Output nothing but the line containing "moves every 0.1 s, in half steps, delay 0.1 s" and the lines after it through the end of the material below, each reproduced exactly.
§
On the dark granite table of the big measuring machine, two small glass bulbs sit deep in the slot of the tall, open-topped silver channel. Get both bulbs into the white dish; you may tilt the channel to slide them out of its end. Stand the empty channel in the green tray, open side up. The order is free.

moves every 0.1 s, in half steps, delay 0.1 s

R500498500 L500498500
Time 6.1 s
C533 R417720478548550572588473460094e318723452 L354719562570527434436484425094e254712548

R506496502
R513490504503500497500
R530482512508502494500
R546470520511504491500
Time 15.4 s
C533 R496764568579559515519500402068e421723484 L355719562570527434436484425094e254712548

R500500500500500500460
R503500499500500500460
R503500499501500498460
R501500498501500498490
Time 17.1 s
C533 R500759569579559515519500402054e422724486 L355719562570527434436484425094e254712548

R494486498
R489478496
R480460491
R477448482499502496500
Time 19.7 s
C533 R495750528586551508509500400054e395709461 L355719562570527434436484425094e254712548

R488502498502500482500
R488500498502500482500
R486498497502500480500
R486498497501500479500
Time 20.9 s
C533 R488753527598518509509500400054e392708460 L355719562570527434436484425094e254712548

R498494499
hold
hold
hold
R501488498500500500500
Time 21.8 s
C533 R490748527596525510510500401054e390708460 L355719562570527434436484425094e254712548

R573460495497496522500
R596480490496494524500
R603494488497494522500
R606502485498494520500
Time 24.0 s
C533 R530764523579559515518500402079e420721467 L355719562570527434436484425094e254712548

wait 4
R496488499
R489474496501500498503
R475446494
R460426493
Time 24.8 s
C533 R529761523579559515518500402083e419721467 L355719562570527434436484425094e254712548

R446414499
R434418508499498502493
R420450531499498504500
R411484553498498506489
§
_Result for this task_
moves every 0.1 s, in half steps, delay 0.1 s

R500498500 L500498500
Time 6.1 s
C533 R417720478548550572588473460094e318723452 L354719562570527434436484425094e254712548

R506496502
R513490504503500497500
R530482512508502494500
R546470520511504491500
Time 15.4 s
C533 R496764568579559515519500402068e421723484 L355719562570527434436484425094e254712548

R500500500500500500460
R503500499500500500460
R503500499501500498460
R501500498501500498490
Time 17.1 s
C533 R500759569579559515519500402054e422724486 L355719562570527434436484425094e254712548

R494486498
R489478496
R480460491
R477448482499502496500
Time 19.7 s
C533 R495750528586551508509500400054e395709461 L355719562570527434436484425094e254712548

R488502498502500482500
R488500498502500482500
R486498497502500480500
R486498497501500479500
Time 20.9 s
C533 R488753527598518509509500400054e392708460 L355719562570527434436484425094e254712548

R498494499
hold
hold
hold
R501488498500500500500
Time 21.8 s
C533 R490748527596525510510500401054e390708460 L355719562570527434436484425094e254712548

R573460495497496522500
R596480490496494524500
R603494488497494522500
R606502485498494520500
Time 24.0 s
C533 R530764523579559515518500402079e420721467 L355719562570527434436484425094e254712548

wait 4
R496488499
R489474496501500498503
R475446494
R460426493
Time 24.8 s
C533 R529761523579559515518500402083e419721467 L355719562570527434436484425094e254712548

R446414499
R434418508499498502493
R420450531499498504500
R411484553498498506489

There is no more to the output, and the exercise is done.